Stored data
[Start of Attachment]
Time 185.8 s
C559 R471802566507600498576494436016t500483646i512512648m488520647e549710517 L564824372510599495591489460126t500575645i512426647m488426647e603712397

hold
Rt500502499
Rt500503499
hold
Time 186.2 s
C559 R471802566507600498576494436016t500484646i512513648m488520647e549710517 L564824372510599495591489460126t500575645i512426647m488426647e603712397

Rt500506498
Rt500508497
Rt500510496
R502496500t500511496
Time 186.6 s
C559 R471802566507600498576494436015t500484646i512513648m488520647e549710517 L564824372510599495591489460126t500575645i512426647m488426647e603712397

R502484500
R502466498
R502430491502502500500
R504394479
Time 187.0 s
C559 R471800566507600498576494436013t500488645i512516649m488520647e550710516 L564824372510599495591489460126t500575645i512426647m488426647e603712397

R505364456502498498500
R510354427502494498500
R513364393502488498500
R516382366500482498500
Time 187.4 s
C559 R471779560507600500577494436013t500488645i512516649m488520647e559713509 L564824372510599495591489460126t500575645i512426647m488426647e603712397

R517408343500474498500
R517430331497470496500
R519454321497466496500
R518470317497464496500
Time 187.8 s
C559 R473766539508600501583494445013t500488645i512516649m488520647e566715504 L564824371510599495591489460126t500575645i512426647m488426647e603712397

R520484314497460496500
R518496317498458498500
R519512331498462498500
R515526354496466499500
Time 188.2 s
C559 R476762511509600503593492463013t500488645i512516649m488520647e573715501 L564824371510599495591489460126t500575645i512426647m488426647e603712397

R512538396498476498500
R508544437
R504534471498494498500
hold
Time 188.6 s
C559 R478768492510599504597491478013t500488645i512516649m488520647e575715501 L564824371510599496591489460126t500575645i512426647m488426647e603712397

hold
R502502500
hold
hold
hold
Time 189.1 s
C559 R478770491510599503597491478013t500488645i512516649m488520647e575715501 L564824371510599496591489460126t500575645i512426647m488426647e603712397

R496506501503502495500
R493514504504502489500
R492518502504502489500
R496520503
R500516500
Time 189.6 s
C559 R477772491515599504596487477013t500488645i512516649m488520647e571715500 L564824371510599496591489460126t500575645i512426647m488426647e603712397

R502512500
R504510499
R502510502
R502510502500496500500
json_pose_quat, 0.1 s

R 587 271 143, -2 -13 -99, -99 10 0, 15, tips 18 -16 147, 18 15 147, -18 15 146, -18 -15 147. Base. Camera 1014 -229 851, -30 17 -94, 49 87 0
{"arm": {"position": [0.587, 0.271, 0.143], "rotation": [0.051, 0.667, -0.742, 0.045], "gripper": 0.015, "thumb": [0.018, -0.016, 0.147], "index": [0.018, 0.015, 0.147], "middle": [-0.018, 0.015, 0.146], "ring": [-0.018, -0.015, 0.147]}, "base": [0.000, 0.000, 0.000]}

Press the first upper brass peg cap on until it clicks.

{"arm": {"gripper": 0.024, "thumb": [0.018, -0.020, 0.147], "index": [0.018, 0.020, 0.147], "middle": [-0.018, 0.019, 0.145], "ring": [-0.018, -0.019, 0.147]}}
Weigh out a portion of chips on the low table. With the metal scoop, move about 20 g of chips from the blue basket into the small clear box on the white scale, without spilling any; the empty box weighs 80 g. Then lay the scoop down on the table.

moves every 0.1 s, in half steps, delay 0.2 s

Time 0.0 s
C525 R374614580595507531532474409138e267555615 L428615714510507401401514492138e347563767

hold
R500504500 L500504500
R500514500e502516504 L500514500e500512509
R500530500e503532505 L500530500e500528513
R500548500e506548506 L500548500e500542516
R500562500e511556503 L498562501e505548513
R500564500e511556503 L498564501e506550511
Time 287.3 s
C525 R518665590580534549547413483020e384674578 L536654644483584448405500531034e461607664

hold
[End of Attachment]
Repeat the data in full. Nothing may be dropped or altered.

Time 185.8 s
C559 R471802566507600498576494436016t500483646i512512648m488520647e549710517 L564824372510599495591489460126t500575645i512426647m488426647e603712397

hold
Rt500502499
Rt500503499
hold
Time 186.2 s
C559 R471802566507600498576494436016t500484646i512513648m488520647e549710517 L564824372510599495591489460126t500575645i512426647m488426647e603712397

Rt500506498
Rt500508497
Rt500510496
R502496500t500511496
Time 186.6 s
C559 R471802566507600498576494436015t500484646i512513648m488520647e549710517 L564824372510599495591489460126t500575645i512426647m488426647e603712397

R502484500
R502466498
R502430491502502500500
R504394479
Time 187.0 s
C559 R471800566507600498576494436013t500488645i512516649m488520647e550710516 L564824372510599495591489460126t500575645i512426647m488426647e603712397

R505364456502498498500
R510354427502494498500
R513364393502488498500
R516382366500482498500
Time 187.4 s
C559 R471779560507600500577494436013t500488645i512516649m488520647e559713509 L564824372510599495591489460126t500575645i512426647m488426647e603712397

R517408343500474498500
R517430331497470496500
R519454321497466496500
R518470317497464496500
Time 187.8 s
C559 R473766539508600501583494445013t500488645i512516649m488520647e566715504 L564824371510599495591489460126t500575645i512426647m488426647e603712397

R520484314497460496500
R518496317498458498500
R519512331498462498500
R515526354496466499500
Time 188.2 s
C559 R476762511509600503593492463013t500488645i512516649m488520647e573715501 L564824371510599495591489460126t500575645i512426647m488426647e603712397

R512538396498476498500
R508544437
R504534471498494498500
hold
Time 188.6 s
C559 R478768492510599504597491478013t500488645i512516649m488520647e575715501 L564824371510599496591489460126t500575645i512426647m488426647e603712397

hold
R502502500
hold
hold
hold
Time 189.1 s
C559 R478770491510599503597491478013t500488645i512516649m488520647e575715501 L564824371510599496591489460126t500575645i512426647m488426647e603712397

R496506501503502495500
R493514504504502489500
R492518502504502489500
R496520503
R500516500
Time 189.6 s
C559 R477772491515599504596487477013t500488645i512516649m488520647e571715500 L564824371510599496591489460126t500575645i512426647m488426647e603712397

R502512500
R504510499
R502510502
R502510502500496500500
json_pose_quat, 0.1 s

R 587 271 143, -2 -13 -99, -99 10 0, 15, tips 18 -16 147, 18 15 147, -18 15 146, -18 -15 147. Base. Camera 1014 -229 851, -30 17 -94, 49 87 0
{"arm": {"position": [0.587, 0.271, 0.143], "rotation": [0.051, 0.667, -0.742, 0.045], "gripper": 0.015, "thumb": [0.018, -0.016, 0.147], "index": [0.018, 0.015, 0.147], "middle": [-0.018, 0.015, 0.146], "ring": [-0.018, -0.015, 0.147]}, "base": [0.000, 0.000, 0.000]}

Press the first upper brass peg cap on until it clicks.

{"arm": {"gripper": 0.024, "thumb": [0.018, -0.020, 0.147], "index": [0.018, 0.020, 0.147], "middle": [-0.018, 0.019, 0.145], "ring": [-0.018, -0.019, 0.147]}}
Weigh out a portion of chips on the low table. With the metal scoop, move about 20 g of chips from the blue basket into the small clear box on the white scale, without spilling any; the empty box weighs 80 g. Then lay the scoop down on the table.

moves every 0.1 s, in half steps, delay 0.2 s

Time 0.0 s
C525 R374614580595507531532474409138e267555615 L428615714510507401401514492138e347563767

hold
R500504500 L500504500
R500514500e502516504 L500514500e500512509
R500530500e503532505 L500530500e500528513
R500548500e506548506 L500548500e500542516
R500562500e511556503 L498562501e505548513
R500564500e511556503 L498564501e506550511
Time 287.3 s
C525 R518665590580534549547413483020e384674578 L536654644483584448405500531034e461607664

hold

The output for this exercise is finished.